James W. Brown

Associate Professor & Undergraduate Coordinator
Department of Microbiology, NC State University

Third International Symposium on Catalytic RNAs (Ribozymes) and Targeted Gene Therapy of the Treatment of HIV Infection, San Diego, CA 1992

Comparative Analysis of the Higher-order Structure of Ribonuclease P RNA.

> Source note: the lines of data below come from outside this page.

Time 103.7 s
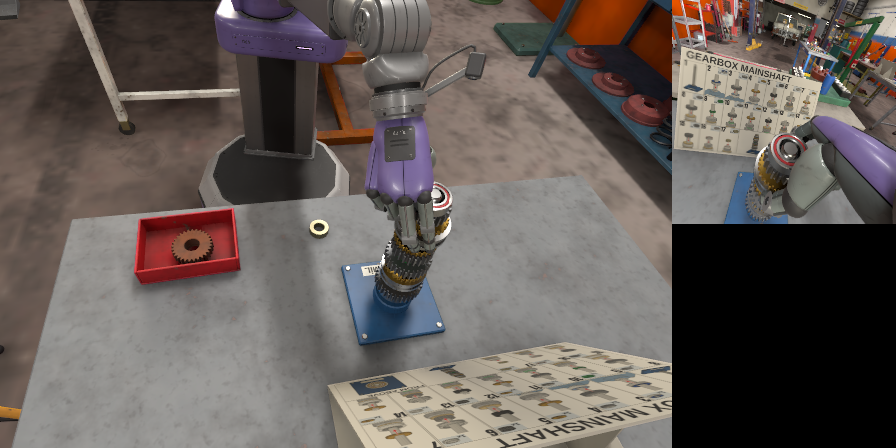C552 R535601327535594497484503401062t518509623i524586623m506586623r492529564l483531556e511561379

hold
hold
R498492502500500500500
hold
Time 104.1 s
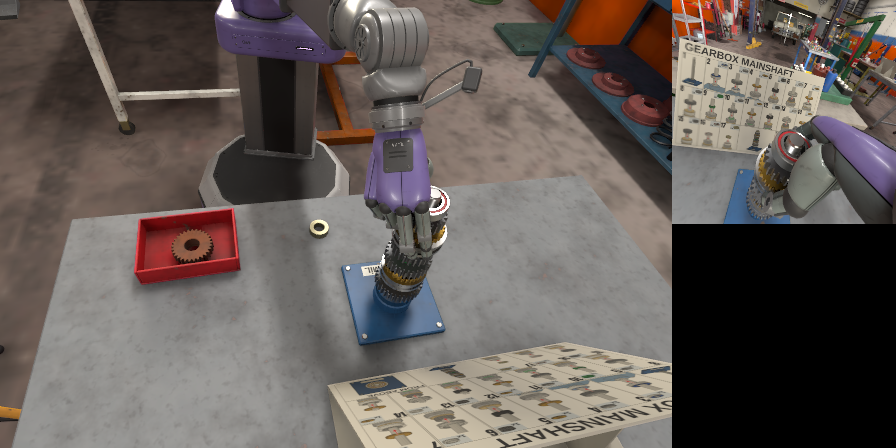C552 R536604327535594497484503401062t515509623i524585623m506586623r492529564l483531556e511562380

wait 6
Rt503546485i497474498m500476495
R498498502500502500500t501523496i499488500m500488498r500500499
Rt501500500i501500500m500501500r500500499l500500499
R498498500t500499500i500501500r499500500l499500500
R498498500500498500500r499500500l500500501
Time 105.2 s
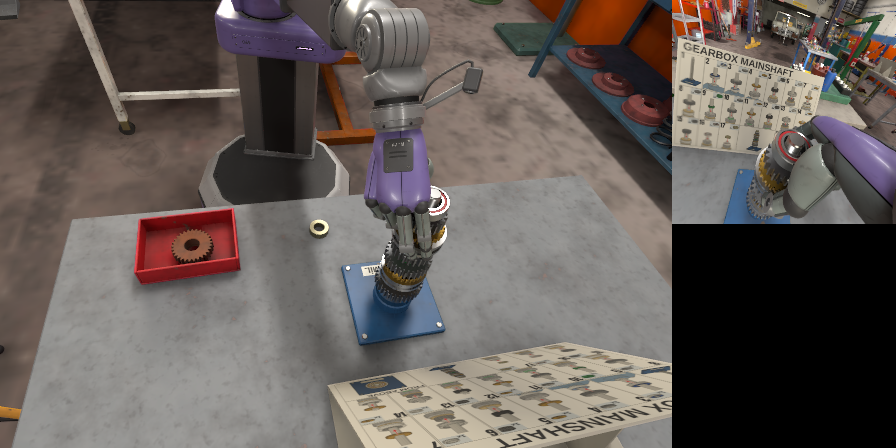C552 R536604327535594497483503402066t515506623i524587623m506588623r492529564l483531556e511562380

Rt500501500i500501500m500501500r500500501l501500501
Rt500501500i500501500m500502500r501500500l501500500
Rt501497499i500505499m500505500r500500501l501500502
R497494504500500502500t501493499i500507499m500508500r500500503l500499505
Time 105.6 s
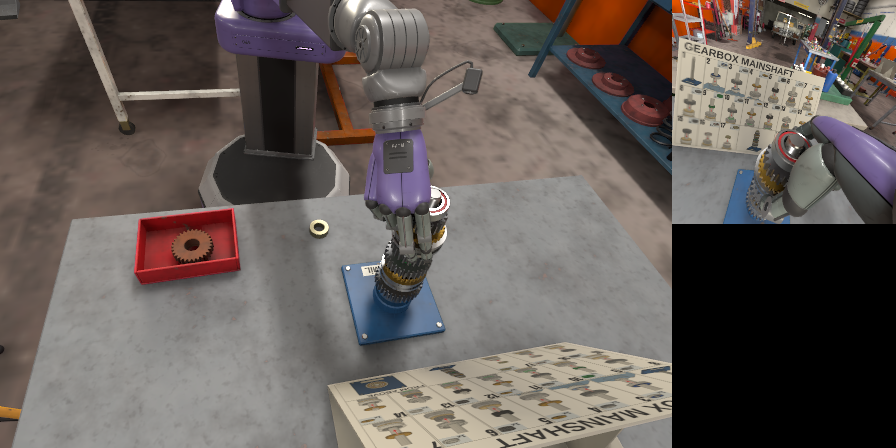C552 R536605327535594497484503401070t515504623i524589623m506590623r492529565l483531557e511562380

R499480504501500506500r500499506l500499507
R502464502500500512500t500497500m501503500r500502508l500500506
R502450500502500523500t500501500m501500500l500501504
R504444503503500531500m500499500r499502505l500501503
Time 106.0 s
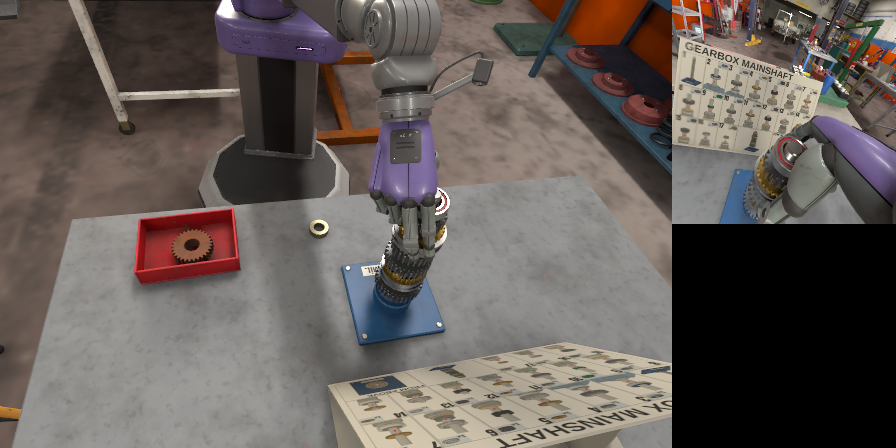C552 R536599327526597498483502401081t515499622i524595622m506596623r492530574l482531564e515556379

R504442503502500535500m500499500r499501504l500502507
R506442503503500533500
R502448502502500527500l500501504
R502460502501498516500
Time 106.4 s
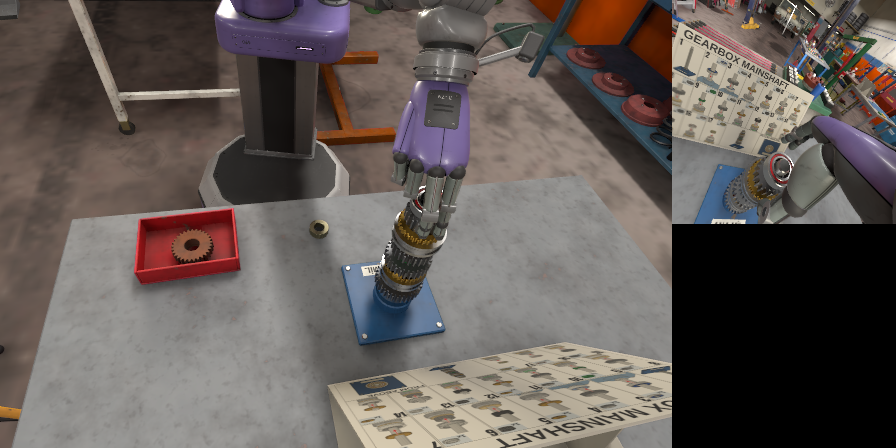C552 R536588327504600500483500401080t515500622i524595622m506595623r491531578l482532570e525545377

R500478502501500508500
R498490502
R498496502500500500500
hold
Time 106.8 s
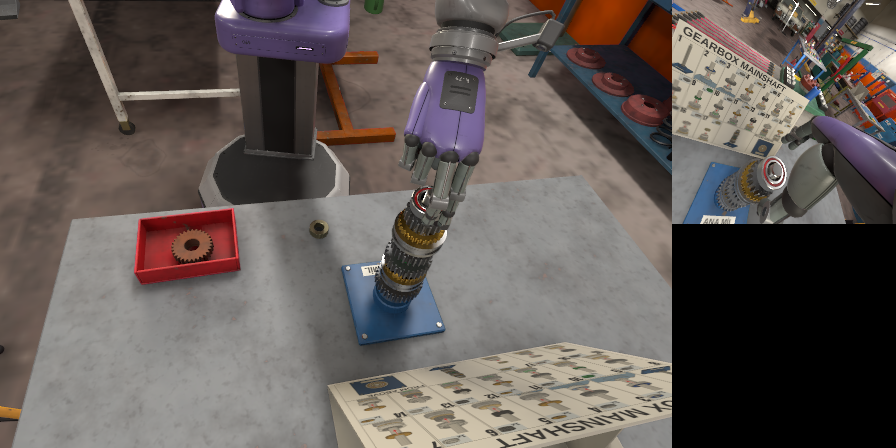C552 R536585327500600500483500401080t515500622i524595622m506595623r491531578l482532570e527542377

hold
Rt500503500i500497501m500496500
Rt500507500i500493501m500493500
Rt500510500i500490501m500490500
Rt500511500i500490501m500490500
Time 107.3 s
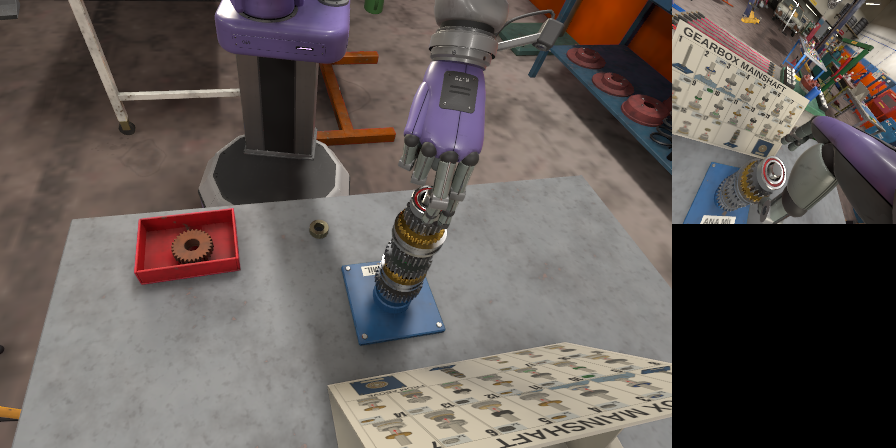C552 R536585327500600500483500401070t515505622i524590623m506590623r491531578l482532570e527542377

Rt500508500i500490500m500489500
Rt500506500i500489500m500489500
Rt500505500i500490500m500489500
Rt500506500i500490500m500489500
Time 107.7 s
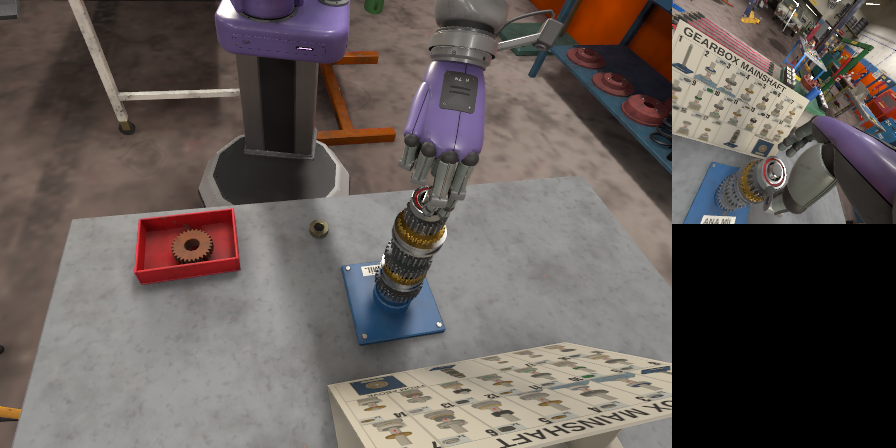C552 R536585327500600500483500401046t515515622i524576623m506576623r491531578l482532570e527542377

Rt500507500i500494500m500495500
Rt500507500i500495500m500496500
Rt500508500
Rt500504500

James W. Brown, Elizabeth S. Haas, and Norman R. Pace, Department of Biology and Institute for Molecular and Cellular Biology, Indiana University, Bloomington, IN 47405

Ribonuclease P (RNase P) cleaves leader sequences from precursors of tRNA to generate the mature 5' end of the tRNA. Bacterial RNase P occurs in vivo as a complex containing a small protein (119 amino acids in E. coli) and a much larger RNA (377 nucleotides). At high ionic strength, in vitro, the RNA alone is an efficient and accurate catalyst; it is the only known naturally-occuring RNA that functions as an enzyme, in the sense that each molecule of RNase P RNA processes many substrate molecules.

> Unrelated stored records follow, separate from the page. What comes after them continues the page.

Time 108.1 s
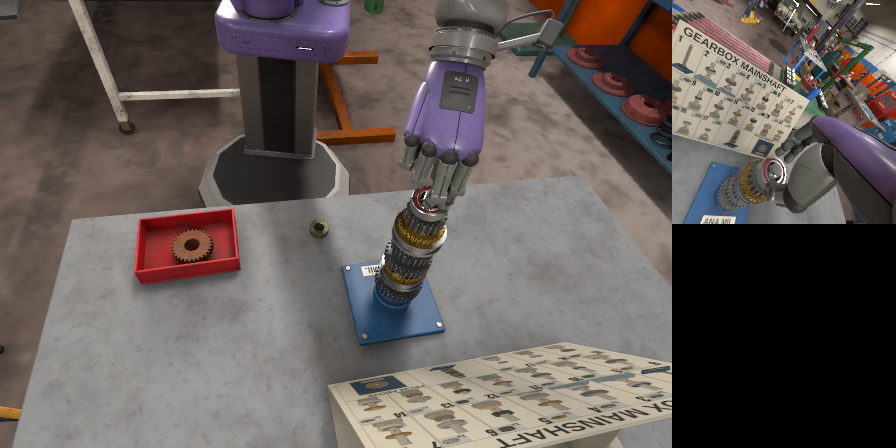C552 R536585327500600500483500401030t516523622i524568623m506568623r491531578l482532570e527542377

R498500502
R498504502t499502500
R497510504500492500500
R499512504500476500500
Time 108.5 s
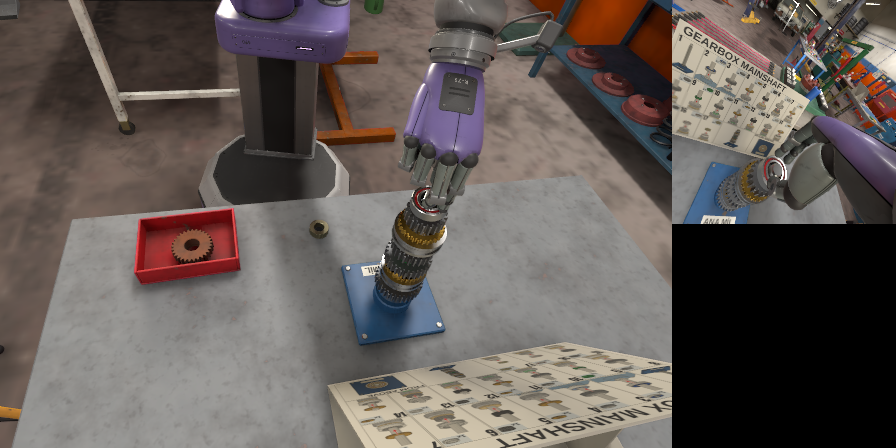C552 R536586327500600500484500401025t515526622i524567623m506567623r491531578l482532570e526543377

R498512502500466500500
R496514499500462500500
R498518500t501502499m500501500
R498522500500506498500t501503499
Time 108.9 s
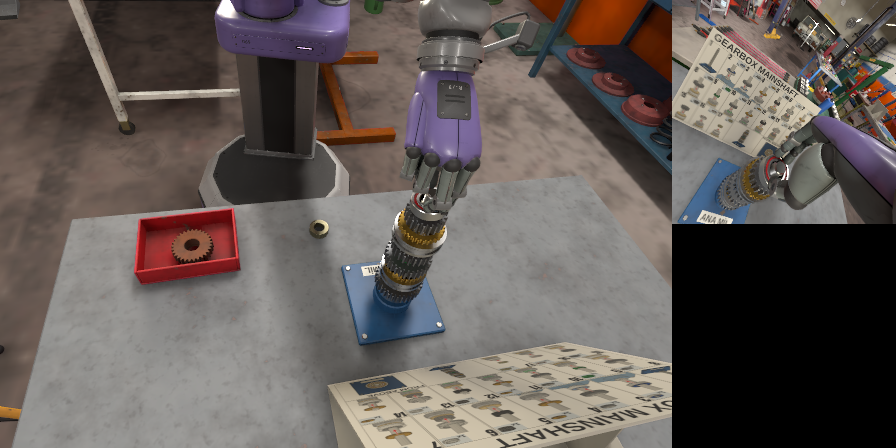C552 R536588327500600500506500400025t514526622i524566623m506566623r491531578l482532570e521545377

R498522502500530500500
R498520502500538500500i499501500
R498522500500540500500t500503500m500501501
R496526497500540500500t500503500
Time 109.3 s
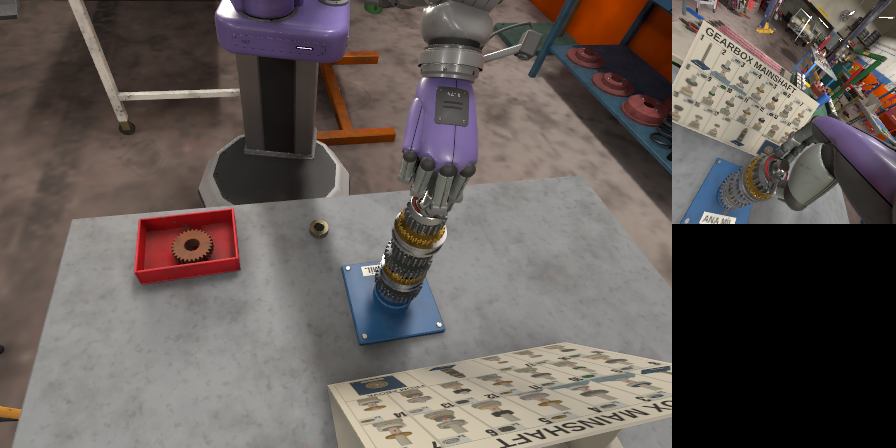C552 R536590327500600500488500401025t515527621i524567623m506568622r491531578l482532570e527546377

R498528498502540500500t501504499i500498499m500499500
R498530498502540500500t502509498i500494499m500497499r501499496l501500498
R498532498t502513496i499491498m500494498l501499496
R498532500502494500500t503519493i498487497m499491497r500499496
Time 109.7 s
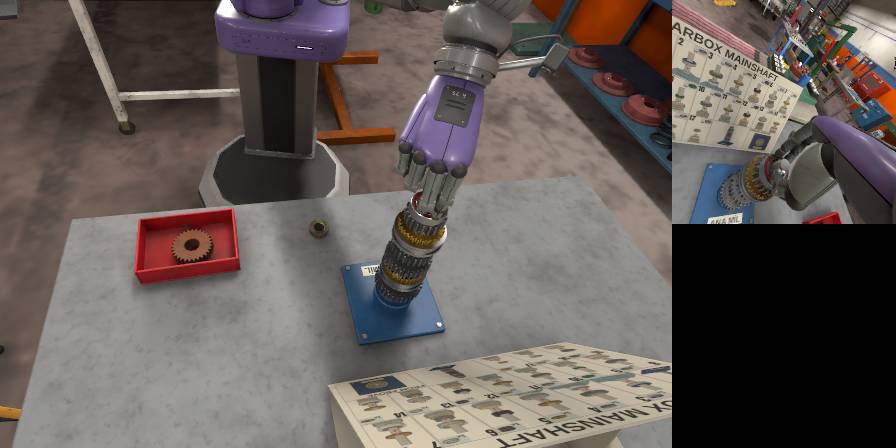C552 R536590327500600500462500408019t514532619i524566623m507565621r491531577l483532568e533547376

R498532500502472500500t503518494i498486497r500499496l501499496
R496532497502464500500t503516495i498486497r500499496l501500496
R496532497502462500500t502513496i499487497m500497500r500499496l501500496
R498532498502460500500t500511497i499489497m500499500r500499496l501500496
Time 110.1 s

An accurate model for the structure of a RNA is an essential prerequiste to informative studies of its function. The most successful approach to inferring the secondary structures of RNAs has been the use of phylogenetic comparative analysis. Using this method, a model for the secondary structure of bacterial RNase P RNA has been developed and is currently being extended and refined to the base-pair level. The RNase P RNA gene sequences from representatives of 6 evolutionarily distant phylogenetic groups of Bacteria (27 sequences in all) have so far been determined. These genes are highly diverse in sequence (only 35 - 55% identical), yet the secondary structures of the encoded RNAs are strikingly similar. Most of the variation in RNase P RNA secondary structure is, except in the case of Bacillus spp., length-variation in a small number of hairpins in the molecule. The Bacillus structures are significantly altered with respect to the remaining RNase P RNAs; several large insertions and deletions have occurred in otherwise conservative regions of the molecule. Nevertheless, the conservative "core" of the structure remains in the Bacillus RNAs. The core structure has been shown to contain all of the elements essential for catalysis. Analysis of one of the variably-present elements suggests that the tertiary structures of the Bacillus and E. coli RNAs may more closely resemble one another than the secondary structures would imply.

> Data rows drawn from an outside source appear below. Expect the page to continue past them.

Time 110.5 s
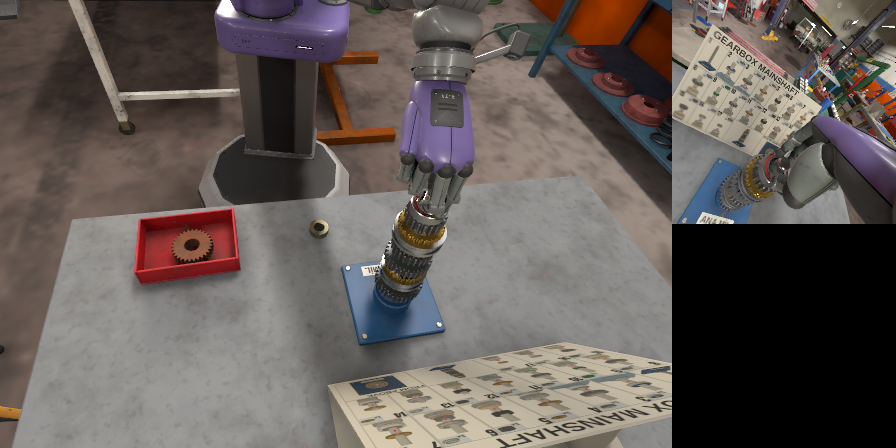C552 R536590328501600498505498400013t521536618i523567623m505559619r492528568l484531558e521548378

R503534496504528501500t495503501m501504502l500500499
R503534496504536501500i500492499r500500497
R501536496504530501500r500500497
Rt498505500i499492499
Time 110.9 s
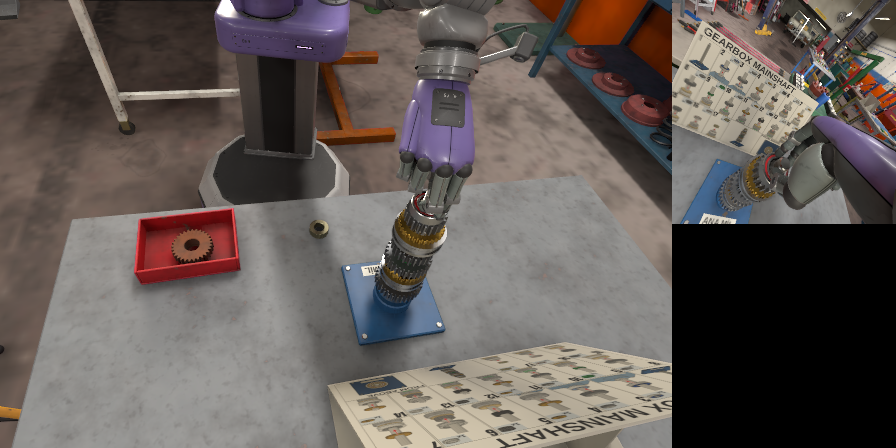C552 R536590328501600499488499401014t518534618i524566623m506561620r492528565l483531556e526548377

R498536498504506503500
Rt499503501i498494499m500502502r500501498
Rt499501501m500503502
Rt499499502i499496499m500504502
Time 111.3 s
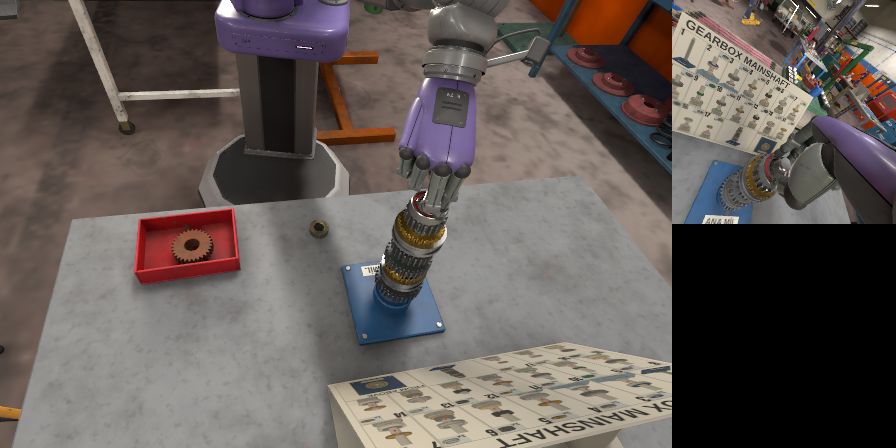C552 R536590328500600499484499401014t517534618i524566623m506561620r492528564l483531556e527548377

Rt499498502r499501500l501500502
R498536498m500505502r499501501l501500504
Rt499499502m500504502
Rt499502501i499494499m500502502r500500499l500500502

The secondary structure model of bacterial RNase P RNA is becoming sufficiently well-defined that specific regions of the molecule can be modeled in three dimensions. The sequences from Thermotoga spp. provide particularly useful constraints, because they have shorter connections between helical elements than other RNase P RNAs; these minimal connections must be consistant with the conserved tertiary structure. The secondary structure model of RNase P RNA contains two pseudoknots, one of which is structurally analogous to the "H-type" pseudoknots of some plant viral RNAs, the other may contain a three-stranded helix comprised of the most highly conserved sequences in the RNA. A four-helix intersection with no intervening nucleotides elsewhere in the RNase P RNA secondary structure is likely an A-form analog of a Holliday junction. Variations in helix lengths (or presence) have been used to identify stacking interactions and the orientation of helices within the global structure of the RNA.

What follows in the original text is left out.